Дед быстро оттолкнул лодку, вскочил на корму, крикнув летчикам:
— Садитесь на весла и гребите!
Ваня освоился сразу, а у Анатолия гребля не получалась. Честолюбие его страдало, он злился, но виду не подавал.
Старик то и дело давал советы, поменял гребцов местами, посадив Гончарова вперед, и постепенно синхронность движений наладилась. Лодка пошла быстрее.
— Вот, казалось бы, чего хитрого в гребле? Но ведь не каждый к этому приспособлен. В былые времена у хозяина-рыбака хороший песельник в почете был. На ветру — под парусом, а в речках да лиманах, где нет простору, там руки и сила нужны. Пришел первым, поставил сети — рыба твоя, опоздал — на котел не поймаешь, потому что который попроворнее уже перегородил главный путь рыбе и берет ее мешками, а тебе шиш под нос…
Дед так увлекся своими рассказами, а летчики — греблей, что не заметили, как появилась в небесном просторе пара «мессеров».
— Вот они! — первым увидел их Ваня.
Фадеев взглянул на правый берег, от которого они отошли уже на приличное расстояние, потом на левый, до которого было ближе, но тоже еще далековато, и приналег на весла.
Летчики гребли быстрее и быстрее и даже не сбивались, периодически бросая взгляды в небо. «Мессеры» медленно разворачивались, просматривая водное пространство в поисках подходящей для себя или бомбардировщиков добычи.
— Эти нашего брата редко трогают, но иногда хулиганят. Как говорится: кошке — игрушки, мышке — слезки. Но другие, у которых колеса, а под крыльями — бомбы, сыплют по малым и большим судам. Мы в это время выезжаем на подбор рыбы.
— И не боитесь, дедушка?
— Боимся, да еще как! Но не пропадать же добру! Ему, гаду, все равно, а нам-то жалко.

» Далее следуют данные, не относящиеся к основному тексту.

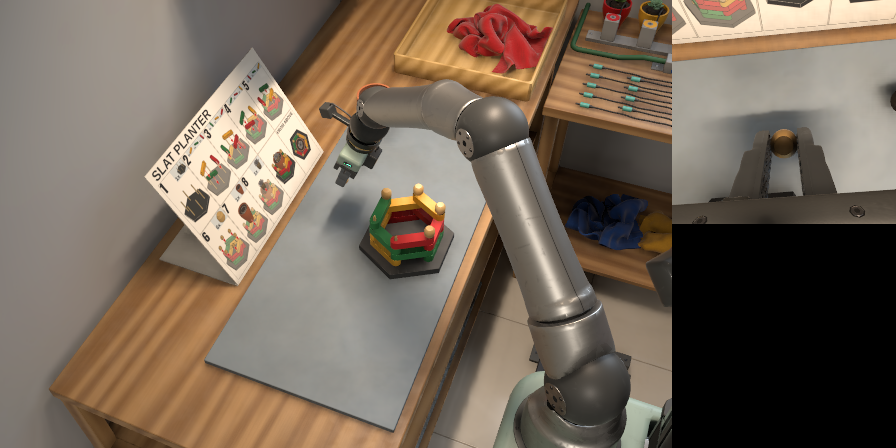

«Мессершмитты» ушли вверх по Волге, гребцы, чтобы передохнуть, снизили темп. Анатолий лишь смахнул ладонью пот со лба, как дед тревожно вскрикнул: — Гудят!

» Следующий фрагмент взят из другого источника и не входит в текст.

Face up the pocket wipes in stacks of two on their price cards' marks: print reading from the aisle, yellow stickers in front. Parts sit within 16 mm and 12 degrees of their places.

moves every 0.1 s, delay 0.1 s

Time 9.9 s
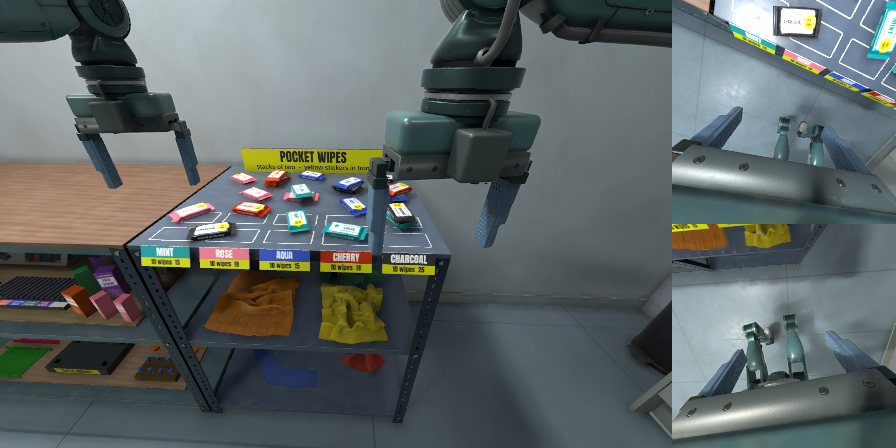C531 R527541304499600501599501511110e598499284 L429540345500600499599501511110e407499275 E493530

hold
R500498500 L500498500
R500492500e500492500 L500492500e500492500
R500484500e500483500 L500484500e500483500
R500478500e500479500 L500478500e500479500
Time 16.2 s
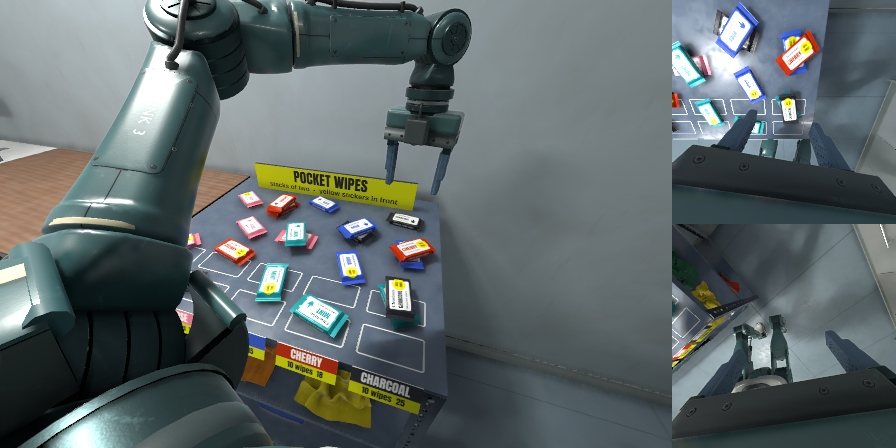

Фадеев крутанул головой и увидел несущиеся на бреющем «мессеры». «Сейчас откроют огонь», — беспокойно подумал он. Опасность катастрофически нарастала. Мгновение — и разрывной снаряд может пронзить тело. Захотелось прыгнуть в воду и скрыться, спрятаться в ней, но положение старшего требовало хранить присутствие духа.
«Мессеры» снизились почти до воды.
— Ложись! — крикнул дед.
Фадеев инстинктивно втянул голову в плечи. Через мгновение над головой пронеслась тень, прогремел гром ревущих моторов. Запах выхлопных разов повис в воздухе. Немцы взмыли вверх и плавным правым разворотом стали набирать высоту. «Издевались, гады», — злился Фадеев.